I think she'd just hoped for a crumb from under the table.  Instead, Jesus stopped everything and wanted to know, who touched me?

That was the "detour".  Jairus probably wringing his hands, the disciples wondering, how in the world could you know that someone touched you, with all these people around you; the woman, probably scared to death of being scolded . . . and who left with Jesus' "go in peace" benediction.

So how do we respond when we have this sort of "detour"?

For me, I don't know yet.  I know to look around me and see where the needs are.  I know to pray.  I know that since God cares for the sparrows and we are more valuable than they are, He will care for us.

Online, I see many Christians arguing about whether or not it was a lack of faith not to meet together as a congregation.  "Don't you trust God to protect you?"  (I'm reminded of a saying that might be a good response:  "Trust God, but keep your powder dry.")  How many of us meet together because we feel like we have to?  It's one of the "five acts of worship" that we must complete on Sunday, and only on Sunday, in order to stay saved?

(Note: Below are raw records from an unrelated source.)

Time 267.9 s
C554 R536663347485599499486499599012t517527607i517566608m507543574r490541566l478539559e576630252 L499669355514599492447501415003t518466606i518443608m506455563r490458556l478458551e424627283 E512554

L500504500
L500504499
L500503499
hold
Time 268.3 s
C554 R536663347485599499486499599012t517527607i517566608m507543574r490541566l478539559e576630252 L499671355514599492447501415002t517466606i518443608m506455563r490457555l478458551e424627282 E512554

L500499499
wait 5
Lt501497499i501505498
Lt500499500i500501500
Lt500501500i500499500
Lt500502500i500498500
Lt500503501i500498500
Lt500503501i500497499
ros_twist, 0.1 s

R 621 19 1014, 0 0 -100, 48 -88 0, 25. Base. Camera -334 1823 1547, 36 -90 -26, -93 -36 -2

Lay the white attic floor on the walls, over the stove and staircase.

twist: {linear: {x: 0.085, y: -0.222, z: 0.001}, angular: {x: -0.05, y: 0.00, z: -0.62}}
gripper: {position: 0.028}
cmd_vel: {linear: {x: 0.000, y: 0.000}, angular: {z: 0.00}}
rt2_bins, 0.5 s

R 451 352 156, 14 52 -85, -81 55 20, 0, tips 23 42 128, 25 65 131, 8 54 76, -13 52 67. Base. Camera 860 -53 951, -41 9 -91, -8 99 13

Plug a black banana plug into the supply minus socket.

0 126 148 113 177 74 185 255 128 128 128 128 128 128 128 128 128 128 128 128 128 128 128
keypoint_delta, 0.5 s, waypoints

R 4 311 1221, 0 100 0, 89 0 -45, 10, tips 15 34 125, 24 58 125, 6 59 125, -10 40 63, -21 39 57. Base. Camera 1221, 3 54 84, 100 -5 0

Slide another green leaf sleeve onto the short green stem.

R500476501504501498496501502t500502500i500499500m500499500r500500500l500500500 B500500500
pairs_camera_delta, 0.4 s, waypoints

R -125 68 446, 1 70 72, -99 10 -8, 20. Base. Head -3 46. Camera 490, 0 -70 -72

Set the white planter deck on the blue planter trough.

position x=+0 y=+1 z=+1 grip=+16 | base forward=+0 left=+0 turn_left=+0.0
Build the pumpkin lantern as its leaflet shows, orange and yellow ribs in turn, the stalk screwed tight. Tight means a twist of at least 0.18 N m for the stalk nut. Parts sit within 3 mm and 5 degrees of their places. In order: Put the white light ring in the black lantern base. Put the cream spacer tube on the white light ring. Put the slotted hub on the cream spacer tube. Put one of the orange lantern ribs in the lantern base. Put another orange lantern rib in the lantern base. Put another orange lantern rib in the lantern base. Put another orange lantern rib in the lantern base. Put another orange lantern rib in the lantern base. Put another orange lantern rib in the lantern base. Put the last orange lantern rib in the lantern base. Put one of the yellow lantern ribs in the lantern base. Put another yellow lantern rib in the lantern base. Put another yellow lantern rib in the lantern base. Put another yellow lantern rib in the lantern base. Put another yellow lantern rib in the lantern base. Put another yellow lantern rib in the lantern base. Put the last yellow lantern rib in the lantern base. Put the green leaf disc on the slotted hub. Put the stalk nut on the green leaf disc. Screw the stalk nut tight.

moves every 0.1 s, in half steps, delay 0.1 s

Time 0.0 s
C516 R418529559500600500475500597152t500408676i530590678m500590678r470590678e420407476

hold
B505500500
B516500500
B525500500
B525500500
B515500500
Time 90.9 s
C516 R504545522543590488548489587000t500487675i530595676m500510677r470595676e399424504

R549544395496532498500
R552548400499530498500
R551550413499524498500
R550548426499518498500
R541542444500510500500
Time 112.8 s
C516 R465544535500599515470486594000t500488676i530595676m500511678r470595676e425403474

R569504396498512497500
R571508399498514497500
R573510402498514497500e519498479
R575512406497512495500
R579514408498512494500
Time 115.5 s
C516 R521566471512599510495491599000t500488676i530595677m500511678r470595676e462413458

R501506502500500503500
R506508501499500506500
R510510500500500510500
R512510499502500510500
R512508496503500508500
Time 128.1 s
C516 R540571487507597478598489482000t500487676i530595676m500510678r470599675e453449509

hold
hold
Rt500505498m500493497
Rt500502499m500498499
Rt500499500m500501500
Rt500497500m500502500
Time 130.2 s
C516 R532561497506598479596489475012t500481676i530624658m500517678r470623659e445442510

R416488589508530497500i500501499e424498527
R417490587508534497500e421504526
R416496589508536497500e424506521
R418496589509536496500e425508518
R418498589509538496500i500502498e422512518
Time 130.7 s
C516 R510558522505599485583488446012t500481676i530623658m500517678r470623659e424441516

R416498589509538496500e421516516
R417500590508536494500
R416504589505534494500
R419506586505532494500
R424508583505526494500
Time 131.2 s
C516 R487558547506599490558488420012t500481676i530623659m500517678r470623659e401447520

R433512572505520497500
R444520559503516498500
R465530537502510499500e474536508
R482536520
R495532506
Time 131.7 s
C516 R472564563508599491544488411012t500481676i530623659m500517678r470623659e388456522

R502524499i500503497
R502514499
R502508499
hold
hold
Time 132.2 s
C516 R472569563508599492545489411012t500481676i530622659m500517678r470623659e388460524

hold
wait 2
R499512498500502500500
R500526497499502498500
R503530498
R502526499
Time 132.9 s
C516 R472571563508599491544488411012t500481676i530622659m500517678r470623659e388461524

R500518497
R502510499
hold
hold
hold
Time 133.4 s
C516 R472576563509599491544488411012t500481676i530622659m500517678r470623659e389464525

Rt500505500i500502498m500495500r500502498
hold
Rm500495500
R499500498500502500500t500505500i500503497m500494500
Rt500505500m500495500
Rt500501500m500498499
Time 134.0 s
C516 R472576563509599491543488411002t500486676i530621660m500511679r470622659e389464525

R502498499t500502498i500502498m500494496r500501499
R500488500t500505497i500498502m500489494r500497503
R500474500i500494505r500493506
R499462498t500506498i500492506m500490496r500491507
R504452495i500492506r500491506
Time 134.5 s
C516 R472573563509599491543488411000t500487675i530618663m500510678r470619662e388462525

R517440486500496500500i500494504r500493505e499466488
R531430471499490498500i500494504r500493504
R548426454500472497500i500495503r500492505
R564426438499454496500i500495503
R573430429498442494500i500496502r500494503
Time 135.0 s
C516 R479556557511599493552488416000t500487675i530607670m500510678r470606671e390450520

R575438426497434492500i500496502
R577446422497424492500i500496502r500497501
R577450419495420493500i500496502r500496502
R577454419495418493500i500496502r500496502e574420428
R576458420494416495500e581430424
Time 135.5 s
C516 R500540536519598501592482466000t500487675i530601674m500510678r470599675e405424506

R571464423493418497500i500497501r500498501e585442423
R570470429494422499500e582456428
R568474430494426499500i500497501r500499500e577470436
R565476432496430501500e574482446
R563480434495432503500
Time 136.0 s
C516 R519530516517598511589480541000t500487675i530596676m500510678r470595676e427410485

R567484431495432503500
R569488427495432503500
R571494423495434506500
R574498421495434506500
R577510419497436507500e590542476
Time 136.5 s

I think, in these extraordinary circumstances, God understands.  He is a God full of grace and slow to anger, and those that quote "forsake not the assembling of yourselves together", in my opinion, take "forsake" to mean "missing the occasional service" rather than "deserting" or "turning your back on" gathering together.  Most people, when citing the reason they have stayed home from service or canceled their worship gathering, cite their desire to protect infecting high-risk populations such as the elderly or those with chronic illness.

I do plan to get out of the house for at least 30 minutes a day, if for no other reason than to get some fresh air and to keep from going stir crazy.  And I may re-read The Long Winter.  Unlike Laura Ingalls, though, I have plenty of food and don't have to grind my wheat in a coffee mill to make bread.

Tomorrow I will make a list and a possible schedule of things to do.

In the meantime, in keeping with the theme of this entry . . .

It's the end of the world as we know it
It's the end of the world as we know it
It's the end of the world as we know it
And I feel fine!

Just my .04, adjusted for inflation.